Trump, with one eye on the November midterm elections to Congress, wants language allowing him to claim progress on Iran’s nuclear program, particularly its stockpile of highly enriched uranium, which is needed to make an atomic bomb.
The main drivers of the war would remain largely intact: Iran refuses to abandon enrichment, Washington is unwilling to offer Iran security guarantees, and Israel remains determined to contain an adversary it sees as an existential threat.
Iran calculates that it can deter future attacks only if it retains its missile arsenal, its regional network of allies and the ability to disrupt Gulf energy flows.
“What Trump needs politically and what Iran is willing to give may look close, but the overlap is minimal,” said Alan Eyre, a former U.S. diplomat and Iran expert.
The model, he said, is to reach a deal now and “kick all the tough issues to a phase two” that is unlikely to follow.

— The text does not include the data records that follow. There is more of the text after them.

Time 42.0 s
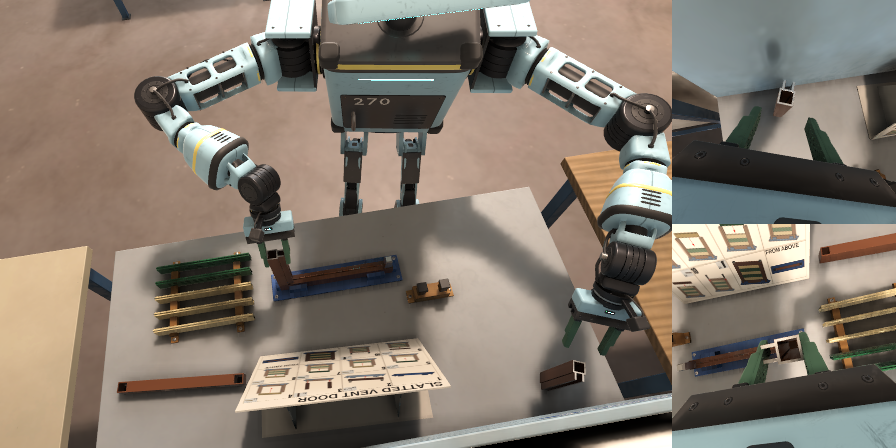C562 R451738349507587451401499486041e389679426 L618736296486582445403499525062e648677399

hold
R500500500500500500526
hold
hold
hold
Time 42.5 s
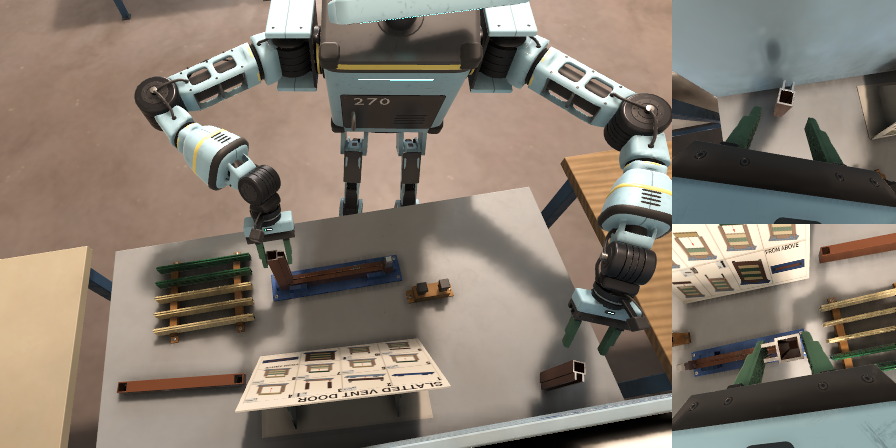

Trump appears set to be left with a short-term ceasefire, an ambiguously worded commitment on highly enriched uranium and the Strait of Hormuz still under Iranian control, according to two regional sources familiar with the discussions.
Regional analysts say that even if the strait is opened, it will, as one analyst put it, remain “basically under Iranian control,” regardless of how any passage fees are structured.
Washington has largely dropped its focus on ensuring Iran’s ballistic missiles are dismantled, despite Israeli and Gulf concerns, the sources said.
Obstacles include Iranian demands to link any agreement to Israel halting attacks on Hezbollah, and Trump’s desire to get the optics right on the nuclear issue, the sources said.
They said Trump has, in effect, accepted a linkage between Lebanon and the strait despite publicly denying it. He has pressed Israel to halt strikes on Beirut and its southern suburbs, wary that any escalation there could derail efforts to secure a deal on the strait.
Iran sees the immediate release of about $12 billion in frozen assets as central to any deal, and is unlikely to move ahead without it, the sources said.
David Schenker of the Washington Institute for Near East Policy said Trump wants to avoid comparisons with the 2015 nuclear deal reached under former President Barack Obama, but that releasing Iranian funds risks inviting exactly that charge.
“I’m not sure there’s any way around it,” Schenker said.
In 2018, Trump pulled the United States out of the 2015 deal, under which Iran agreed to curbs on its nuclear program in exchange for the lifting of sanctions. He said the agreement failed to protect U.S. national security interests.
Trump now wants wording that allows him to claim a win on Iran’s nuclear program without escalating the war.
“I think you can end up with language that each side interprets their own way. And then the subsequent negotiations will be quite fraught,” Ross said.
Analysts say any pause in the conflict is likely to leave the Revolutionary Guards emboldened.
“Before they were the power behind the throne, and now they are the power,” Schenker said.
For Israel, an interim deal is likely to be deeply troubling, with Iran’s leaders continuing to frame the war in stark ideological terms and signaling that no agreement will resolve the underlying conflict.
“For Israel and Iran, this chapter of the war may have ended, but the conflict is not ending,” Ross said.